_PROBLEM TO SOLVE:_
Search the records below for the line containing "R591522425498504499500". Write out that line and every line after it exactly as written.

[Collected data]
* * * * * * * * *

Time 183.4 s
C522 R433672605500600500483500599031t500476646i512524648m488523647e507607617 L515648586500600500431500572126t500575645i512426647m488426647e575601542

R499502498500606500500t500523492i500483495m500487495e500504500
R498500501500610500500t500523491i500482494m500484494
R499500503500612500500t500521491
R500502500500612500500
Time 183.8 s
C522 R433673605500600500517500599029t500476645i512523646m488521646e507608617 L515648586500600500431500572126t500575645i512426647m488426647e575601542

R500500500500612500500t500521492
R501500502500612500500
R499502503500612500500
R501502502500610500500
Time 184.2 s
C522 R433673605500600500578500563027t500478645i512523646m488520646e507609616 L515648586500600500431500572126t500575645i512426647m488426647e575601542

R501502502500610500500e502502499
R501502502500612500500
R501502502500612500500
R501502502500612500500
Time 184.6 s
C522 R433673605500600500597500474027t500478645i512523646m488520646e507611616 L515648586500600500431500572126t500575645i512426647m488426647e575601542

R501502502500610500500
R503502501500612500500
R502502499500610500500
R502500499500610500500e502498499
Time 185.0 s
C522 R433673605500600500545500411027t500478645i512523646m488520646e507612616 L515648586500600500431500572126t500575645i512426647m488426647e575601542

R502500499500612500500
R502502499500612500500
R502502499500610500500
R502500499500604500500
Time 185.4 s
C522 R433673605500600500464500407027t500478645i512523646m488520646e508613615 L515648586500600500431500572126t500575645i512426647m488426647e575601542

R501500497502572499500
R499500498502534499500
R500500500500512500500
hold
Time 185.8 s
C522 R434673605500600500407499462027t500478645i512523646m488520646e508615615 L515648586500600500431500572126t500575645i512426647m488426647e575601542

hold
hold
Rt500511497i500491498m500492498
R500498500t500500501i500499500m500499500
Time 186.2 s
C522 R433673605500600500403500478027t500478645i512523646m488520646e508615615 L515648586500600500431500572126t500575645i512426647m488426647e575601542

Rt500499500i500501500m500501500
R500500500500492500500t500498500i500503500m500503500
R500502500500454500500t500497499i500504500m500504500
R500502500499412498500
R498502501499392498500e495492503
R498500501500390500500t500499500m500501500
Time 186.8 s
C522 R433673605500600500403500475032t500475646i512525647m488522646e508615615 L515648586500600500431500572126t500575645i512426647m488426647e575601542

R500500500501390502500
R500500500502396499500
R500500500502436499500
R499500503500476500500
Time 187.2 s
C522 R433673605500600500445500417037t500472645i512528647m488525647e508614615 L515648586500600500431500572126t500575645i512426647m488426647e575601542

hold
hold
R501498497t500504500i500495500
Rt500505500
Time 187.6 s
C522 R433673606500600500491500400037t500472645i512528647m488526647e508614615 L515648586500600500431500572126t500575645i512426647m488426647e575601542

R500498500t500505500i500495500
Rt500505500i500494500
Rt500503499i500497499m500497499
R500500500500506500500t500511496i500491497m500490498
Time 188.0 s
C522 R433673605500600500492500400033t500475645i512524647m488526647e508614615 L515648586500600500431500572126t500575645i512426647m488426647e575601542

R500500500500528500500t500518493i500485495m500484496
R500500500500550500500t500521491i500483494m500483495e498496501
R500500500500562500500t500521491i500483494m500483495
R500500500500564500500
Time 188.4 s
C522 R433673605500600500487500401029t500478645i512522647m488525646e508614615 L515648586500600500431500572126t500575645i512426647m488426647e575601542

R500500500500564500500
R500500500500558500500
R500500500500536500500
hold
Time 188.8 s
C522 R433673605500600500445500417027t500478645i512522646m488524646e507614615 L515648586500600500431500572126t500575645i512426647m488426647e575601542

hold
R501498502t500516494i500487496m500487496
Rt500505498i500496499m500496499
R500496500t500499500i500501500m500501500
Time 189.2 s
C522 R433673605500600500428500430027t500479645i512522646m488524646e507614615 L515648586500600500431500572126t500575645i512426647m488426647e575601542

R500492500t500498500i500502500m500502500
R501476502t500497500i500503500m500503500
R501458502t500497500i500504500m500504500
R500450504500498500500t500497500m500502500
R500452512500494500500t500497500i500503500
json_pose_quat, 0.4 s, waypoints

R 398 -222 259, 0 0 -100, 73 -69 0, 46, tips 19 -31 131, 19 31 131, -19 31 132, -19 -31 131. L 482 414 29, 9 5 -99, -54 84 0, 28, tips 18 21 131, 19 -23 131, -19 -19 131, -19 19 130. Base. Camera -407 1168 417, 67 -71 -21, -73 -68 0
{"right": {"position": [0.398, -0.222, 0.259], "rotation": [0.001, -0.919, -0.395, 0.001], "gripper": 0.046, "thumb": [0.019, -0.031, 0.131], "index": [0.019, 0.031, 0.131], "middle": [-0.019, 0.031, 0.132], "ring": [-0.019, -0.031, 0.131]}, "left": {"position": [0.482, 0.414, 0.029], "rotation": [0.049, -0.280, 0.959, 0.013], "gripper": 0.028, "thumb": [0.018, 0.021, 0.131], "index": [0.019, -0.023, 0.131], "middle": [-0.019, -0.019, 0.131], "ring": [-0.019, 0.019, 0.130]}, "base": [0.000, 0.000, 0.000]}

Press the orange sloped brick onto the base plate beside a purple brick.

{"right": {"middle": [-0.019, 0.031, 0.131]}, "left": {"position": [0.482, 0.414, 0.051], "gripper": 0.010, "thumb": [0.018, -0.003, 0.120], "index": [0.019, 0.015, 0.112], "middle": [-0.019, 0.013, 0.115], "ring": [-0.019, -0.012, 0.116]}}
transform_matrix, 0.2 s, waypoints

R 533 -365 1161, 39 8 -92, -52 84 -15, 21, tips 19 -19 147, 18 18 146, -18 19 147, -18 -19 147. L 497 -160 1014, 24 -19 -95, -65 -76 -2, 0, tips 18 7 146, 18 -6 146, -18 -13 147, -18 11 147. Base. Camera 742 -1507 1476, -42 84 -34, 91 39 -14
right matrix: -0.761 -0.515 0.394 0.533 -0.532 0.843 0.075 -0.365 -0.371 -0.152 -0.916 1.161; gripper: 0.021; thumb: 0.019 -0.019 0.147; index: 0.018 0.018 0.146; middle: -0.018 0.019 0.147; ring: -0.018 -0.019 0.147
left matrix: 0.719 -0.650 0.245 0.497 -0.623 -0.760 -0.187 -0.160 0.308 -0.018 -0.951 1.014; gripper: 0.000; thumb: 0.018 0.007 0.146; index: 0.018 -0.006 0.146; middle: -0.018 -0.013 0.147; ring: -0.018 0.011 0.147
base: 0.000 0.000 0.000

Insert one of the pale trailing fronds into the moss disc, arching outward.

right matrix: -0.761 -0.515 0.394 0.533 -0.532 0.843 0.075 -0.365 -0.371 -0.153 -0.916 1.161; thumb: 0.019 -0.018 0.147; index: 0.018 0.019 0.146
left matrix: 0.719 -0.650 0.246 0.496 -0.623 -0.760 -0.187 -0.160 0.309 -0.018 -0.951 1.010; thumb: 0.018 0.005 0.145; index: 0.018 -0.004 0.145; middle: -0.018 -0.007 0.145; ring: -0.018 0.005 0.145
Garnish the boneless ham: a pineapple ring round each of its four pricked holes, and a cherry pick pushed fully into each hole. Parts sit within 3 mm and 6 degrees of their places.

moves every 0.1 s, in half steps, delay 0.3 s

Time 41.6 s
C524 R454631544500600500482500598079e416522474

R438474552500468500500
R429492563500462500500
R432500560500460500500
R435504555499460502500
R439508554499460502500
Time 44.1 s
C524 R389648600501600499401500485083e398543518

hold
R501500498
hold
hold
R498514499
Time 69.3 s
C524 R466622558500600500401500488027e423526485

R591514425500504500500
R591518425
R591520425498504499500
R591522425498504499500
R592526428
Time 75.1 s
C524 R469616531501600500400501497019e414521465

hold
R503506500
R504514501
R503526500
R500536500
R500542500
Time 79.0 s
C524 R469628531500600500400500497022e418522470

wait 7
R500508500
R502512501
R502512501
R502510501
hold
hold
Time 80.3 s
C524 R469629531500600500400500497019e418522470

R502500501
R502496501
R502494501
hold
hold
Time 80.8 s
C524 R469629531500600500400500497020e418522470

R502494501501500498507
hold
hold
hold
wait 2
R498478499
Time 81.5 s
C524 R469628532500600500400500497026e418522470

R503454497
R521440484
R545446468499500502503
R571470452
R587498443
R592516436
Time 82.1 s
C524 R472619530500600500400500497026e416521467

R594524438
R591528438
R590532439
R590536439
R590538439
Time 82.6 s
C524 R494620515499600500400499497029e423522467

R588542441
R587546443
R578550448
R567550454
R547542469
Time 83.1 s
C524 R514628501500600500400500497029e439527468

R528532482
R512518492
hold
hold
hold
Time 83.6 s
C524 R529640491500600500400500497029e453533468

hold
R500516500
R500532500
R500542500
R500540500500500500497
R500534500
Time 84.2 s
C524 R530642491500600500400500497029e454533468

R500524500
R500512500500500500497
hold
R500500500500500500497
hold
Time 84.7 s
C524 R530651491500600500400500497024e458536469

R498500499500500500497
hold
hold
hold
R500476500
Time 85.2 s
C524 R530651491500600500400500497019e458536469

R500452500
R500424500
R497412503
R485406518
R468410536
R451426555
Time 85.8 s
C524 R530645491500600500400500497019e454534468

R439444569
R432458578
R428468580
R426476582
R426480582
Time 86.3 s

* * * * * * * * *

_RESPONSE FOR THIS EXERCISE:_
R591522425498504499500
R592526428
Time 75.1 s
C524 R469616531501600500400501497019e414521465

hold
R503506500
R504514501
R503526500
R500536500
R500542500
Time 79.0 s
C524 R469628531500600500400500497022e418522470

wait 7
R500508500
R502512501
R502512501
R502510501
hold
hold
Time 80.3 s
C524 R469629531500600500400500497019e418522470

R502500501
R502496501
R502494501
hold
hold
Time 80.8 s
C524 R469629531500600500400500497020e418522470

R502494501501500498507
hold
hold
hold
wait 2
R498478499
Time 81.5 s
C524 R469628532500600500400500497026e418522470

R503454497
R521440484
R545446468499500502503
R571470452
R587498443
R592516436
Time 82.1 s
C524 R472619530500600500400500497026e416521467

R594524438
R591528438
R590532439
R590536439
R590538439
Time 82.6 s
C524 R494620515499600500400499497029e423522467

R588542441
R587546443
R578550448
R567550454
R547542469
Time 83.1 s
C524 R514628501500600500400500497029e439527468

R528532482
R512518492
hold
hold
hold
Time 83.6 s
C524 R529640491500600500400500497029e453533468

hold
R500516500
R500532500
R500542500
R500540500500500500497
R500534500
Time 84.2 s
C524 R530642491500600500400500497029e454533468

R500524500
R500512500500500500497
hold
R500500500500500500497
hold
Time 84.7 s
C524 R530651491500600500400500497024e458536469

R498500499500500500497
hold
hold
hold
R500476500
Time 85.2 s
C524 R530651491500600500400500497019e458536469

R500452500
R500424500
R497412503
R485406518
R468410536
R451426555
Time 85.8 s
C524 R530645491500600500400500497019e454534468

R439444569
R432458578
R428468580
R426476582
R426480582
Time 86.3 s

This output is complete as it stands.